An Associate Professor of the Institute of Statistical Social and Economic Research (ISSER) of the University of Ghana (UG), Prof. Godfred Charles Ackah, has said the proposed electronic transaction (E-Levy) is not the solution to the country’s recurring debt crisis.
Instead, he said the government should deploy sustainable measures such as collecting taxes from e-commerce transactions and taxing the rich to raise more revenues for the economy.
“Although the implementation of the 2022 budget requires innovative ways of raising extra resources for the development agenda, the proposed E-Levy is not the only solution to the recurring debt crisis situation,” he said.
At a public forum last Thursday, February 10, in Accra, he said many online businesses had made a lot of profit since the outbreak of the Covid-19 pandemic and the trend was still continuing.
As a result, there is the need for the government to target such businesses to raise more revenue.
“What the government needs to do is to slow down on borrowing and raise more money locally to ensure liquidity in the system. We agree with them to raise more revenue and liquidity but E-Levy is not the salvation.
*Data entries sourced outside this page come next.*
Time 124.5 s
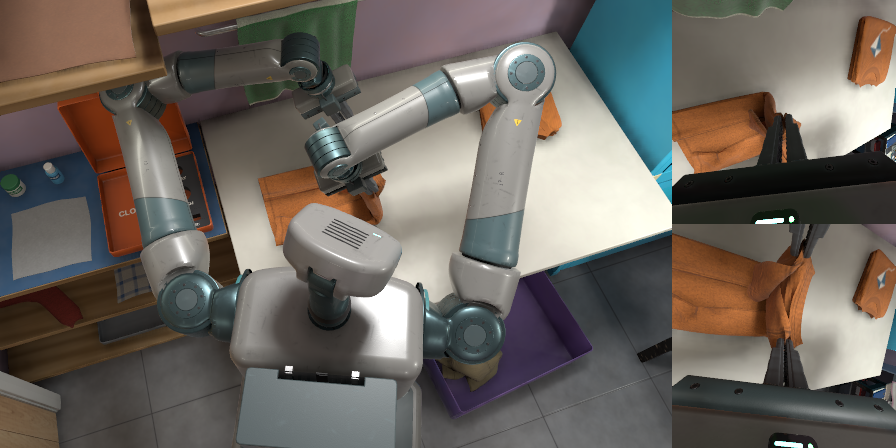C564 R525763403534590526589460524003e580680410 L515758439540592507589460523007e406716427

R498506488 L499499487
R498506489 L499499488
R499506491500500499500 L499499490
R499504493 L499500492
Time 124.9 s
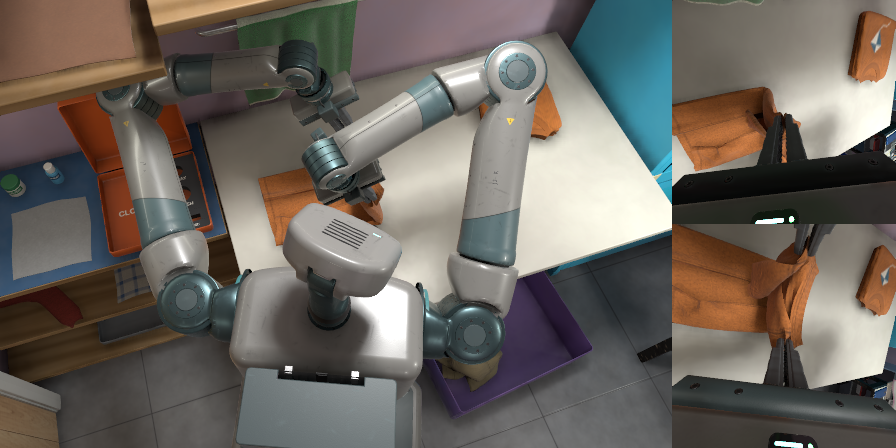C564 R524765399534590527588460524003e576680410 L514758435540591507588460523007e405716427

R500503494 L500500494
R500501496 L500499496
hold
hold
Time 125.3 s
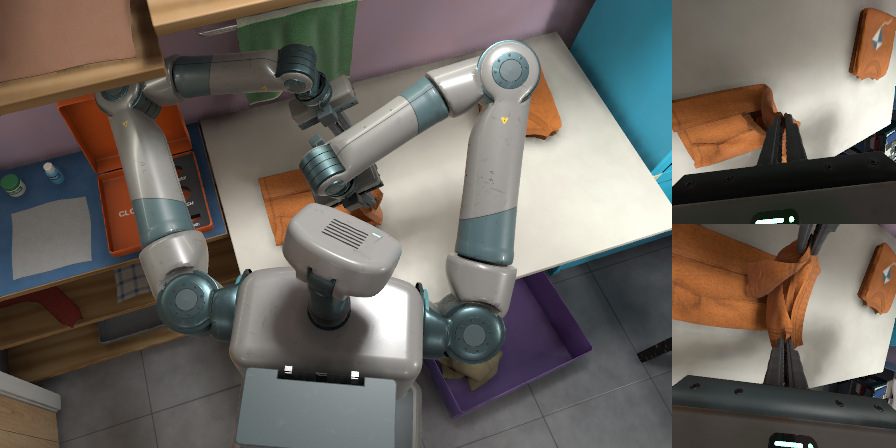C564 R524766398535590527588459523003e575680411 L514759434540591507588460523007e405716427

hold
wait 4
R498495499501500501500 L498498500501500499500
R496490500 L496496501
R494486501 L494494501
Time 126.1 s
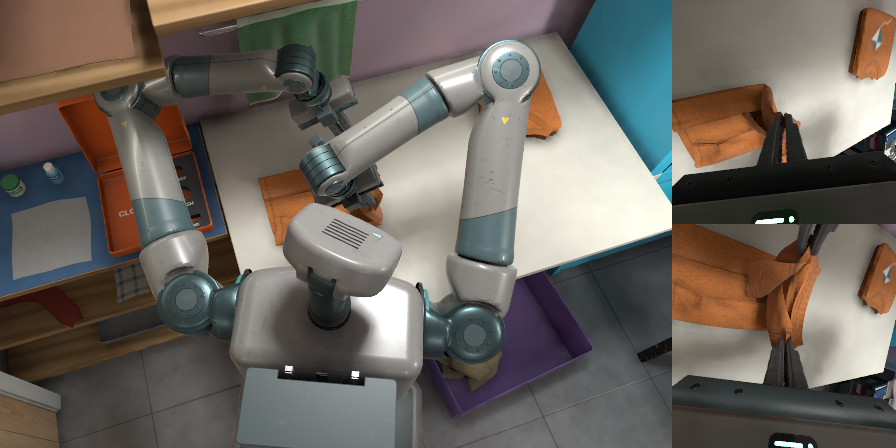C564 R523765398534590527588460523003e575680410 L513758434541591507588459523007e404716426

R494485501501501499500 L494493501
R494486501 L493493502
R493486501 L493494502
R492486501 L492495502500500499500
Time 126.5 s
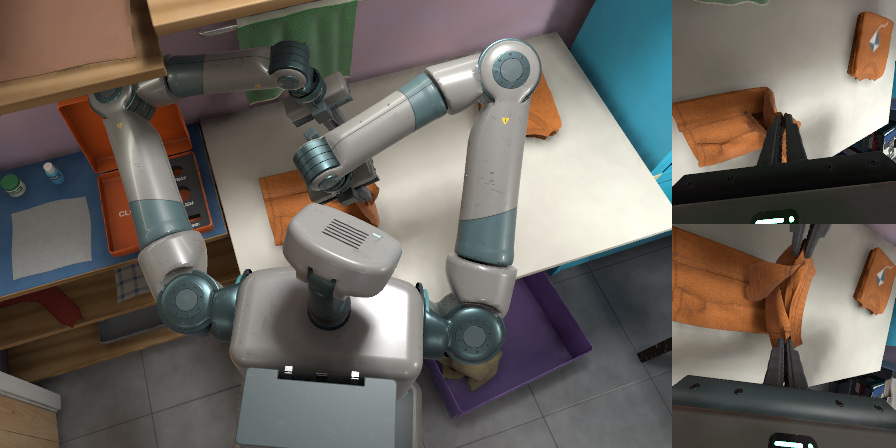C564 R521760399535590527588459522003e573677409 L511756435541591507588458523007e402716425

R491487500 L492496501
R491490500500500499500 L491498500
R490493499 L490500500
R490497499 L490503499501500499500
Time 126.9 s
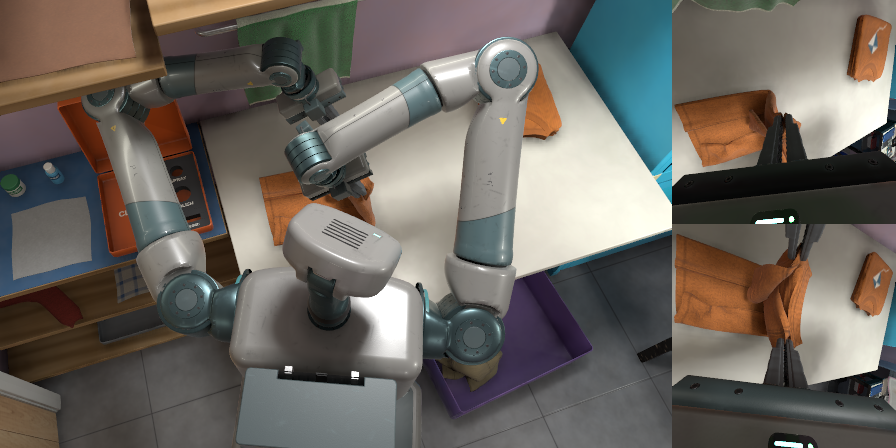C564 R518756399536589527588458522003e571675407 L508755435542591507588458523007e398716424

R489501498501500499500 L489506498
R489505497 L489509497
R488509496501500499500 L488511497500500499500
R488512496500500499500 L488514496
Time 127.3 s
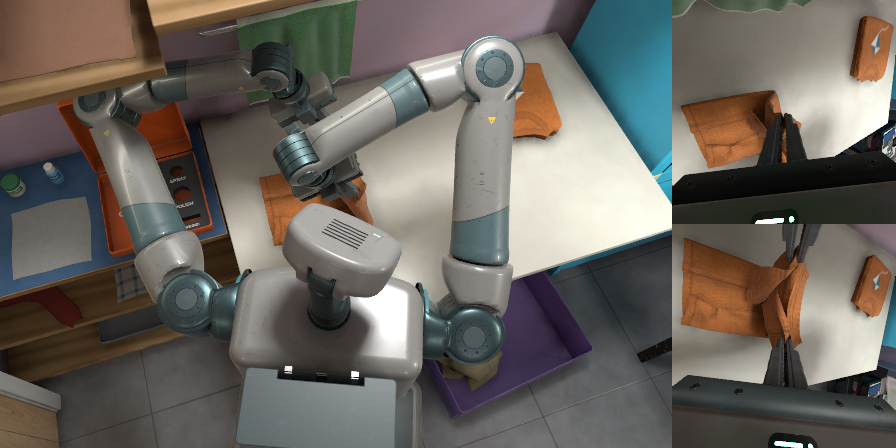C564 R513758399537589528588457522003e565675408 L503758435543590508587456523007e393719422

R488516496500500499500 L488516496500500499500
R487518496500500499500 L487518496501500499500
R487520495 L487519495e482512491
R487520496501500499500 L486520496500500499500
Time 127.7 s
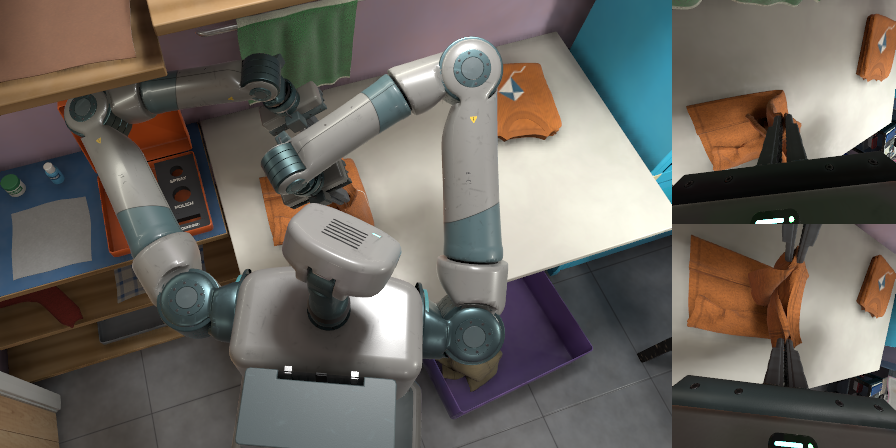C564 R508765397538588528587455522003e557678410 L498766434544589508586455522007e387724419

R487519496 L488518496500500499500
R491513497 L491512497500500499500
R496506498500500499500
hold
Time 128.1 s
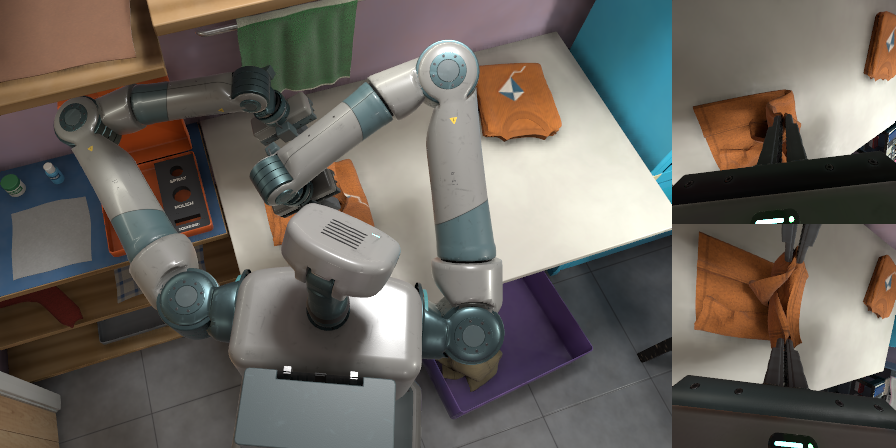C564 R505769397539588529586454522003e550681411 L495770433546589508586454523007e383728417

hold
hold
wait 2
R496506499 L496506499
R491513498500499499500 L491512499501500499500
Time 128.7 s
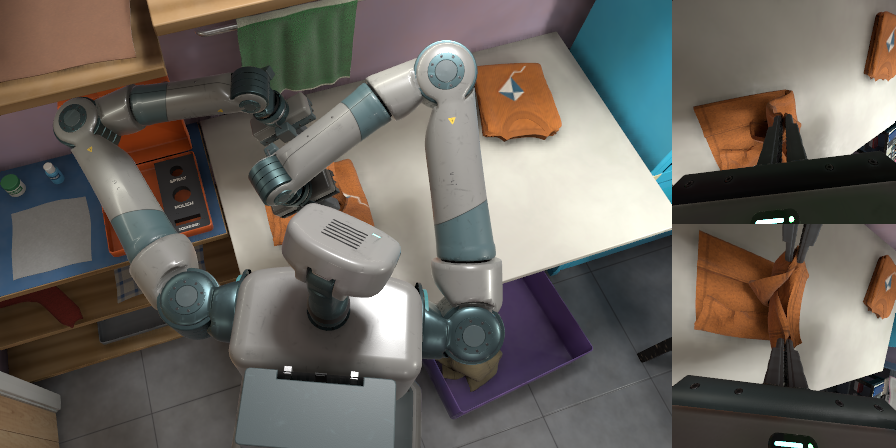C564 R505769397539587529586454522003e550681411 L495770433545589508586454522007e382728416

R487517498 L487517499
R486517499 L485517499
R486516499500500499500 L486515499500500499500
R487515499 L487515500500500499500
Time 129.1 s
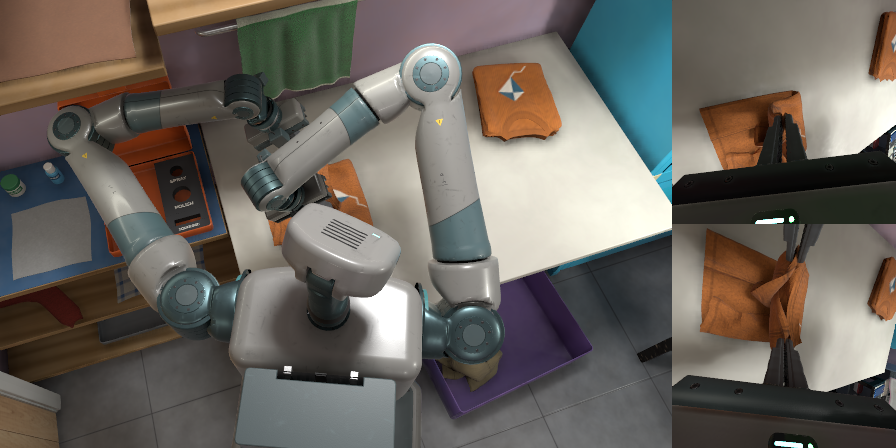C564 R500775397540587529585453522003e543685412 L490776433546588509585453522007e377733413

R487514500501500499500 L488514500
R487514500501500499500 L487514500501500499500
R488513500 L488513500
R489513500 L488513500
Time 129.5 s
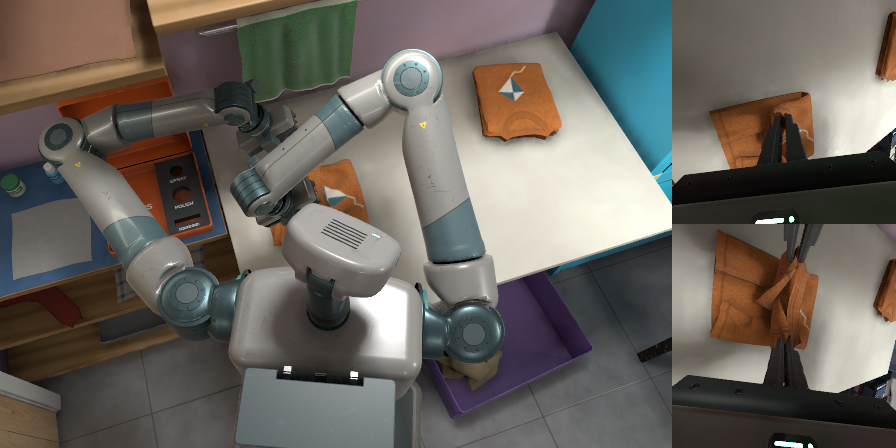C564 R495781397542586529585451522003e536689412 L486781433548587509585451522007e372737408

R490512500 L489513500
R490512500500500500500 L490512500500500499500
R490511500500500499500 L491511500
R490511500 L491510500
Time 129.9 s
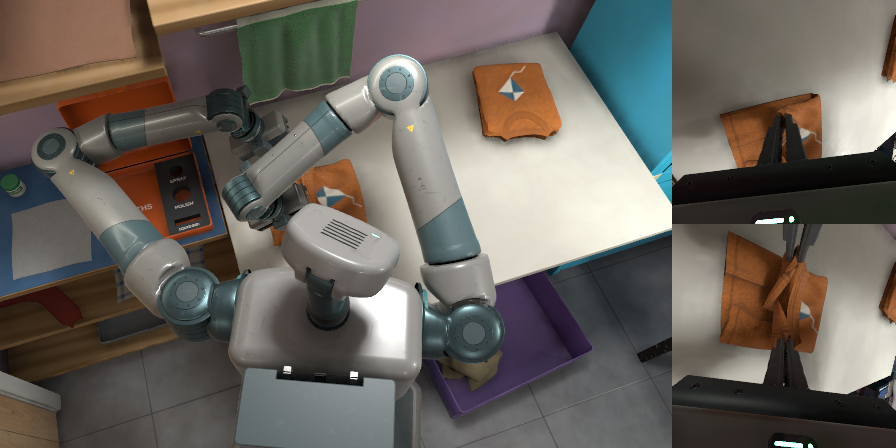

“More revenue could be generated from property tax, taxing the rich some more and e-commerce than the E-Levy will bring,” Prof. Ackah noted.
Forum
The forum was organised by the Economic Governance Platform (EGP) in collaboration with Advocates for Christ Ghana on the theme, “E-Levy, IMF or What? Sustainable Solutions to Ghana’s debt Crisis”.
It brought together stakeholders to discuss findings from civil society organisations (CSOs) and academia, as well as consider the strategies that the government and its development partners are considering to manage the situation.
Speakers at the forum included the Executive Director of Penplusbytes, Mrs Juliet Amoah, the Deputy Minister of Finance, Dr John Kumah; a Professor of Finance, Prof. Godfred Alufar Bokpin; Prof. Ackah; the Resident Representative of the International Monetary Fund (IMF) in Ghana, Dr Albert Touna Mama, and an Economics Researcher, Dr John Kwakye.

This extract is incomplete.